I agree with your diagnosis! I think Sam Altman is a sociopathic liar, so the fact that he signed the statement on AI risk doesn't convince me that he cares about alignment. I feel reasonably confident about that belief. Zvi's series on Moral Mazes apply here: I don't claim that you literally can't mention existential risk at OpenAI, but if you show signs of being earnestly concerned enough about it to interefere with corporate goals, then I believe you'll be sidelined.
I'm much less confident about whether or not successful alignment looks like normal deep learning work; I know more about corporate behavior than I do about technical AI safety. It seems odd and unlikely to me that the same kind of work (normal deep learning) that looks like it causes a series of major problems (power-seeking, black boxes, emergent goals) when you do a moderate amount of it would wind up solving all of those same problems when you do a lot of it, but I'm not enough of a technical expert to be sure that that's wrong.

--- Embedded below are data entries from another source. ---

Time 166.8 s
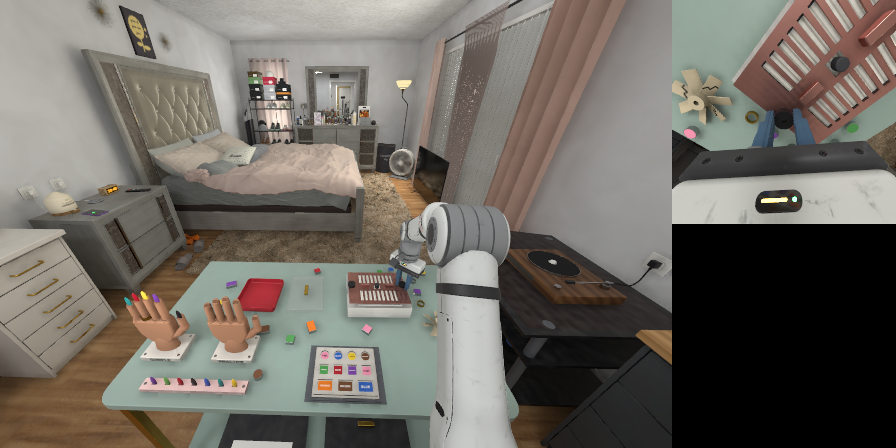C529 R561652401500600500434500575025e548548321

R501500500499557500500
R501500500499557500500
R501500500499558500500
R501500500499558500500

Because there are independent, non-technical reasons for people to want to believe that normal deep learning will solve alignment (it means they get to take fun, high-pay, high-status jobs at AI developers without feeling guilty about it), if you show me a random person who believes this and I don't know anything about their incorruptiability or the clarity of their thinking ahead of time, then my prior is that most of the people in the random distribution that this person was drawn from probably arrived at the belief mostly out of convenience and temptation, rather than mostly by becoming technically convinced of the merits of a position that seems a priori unlikely to me. However, I can't be sure -- perhaps it's more likely than I think that normal deep learning can solve alignment.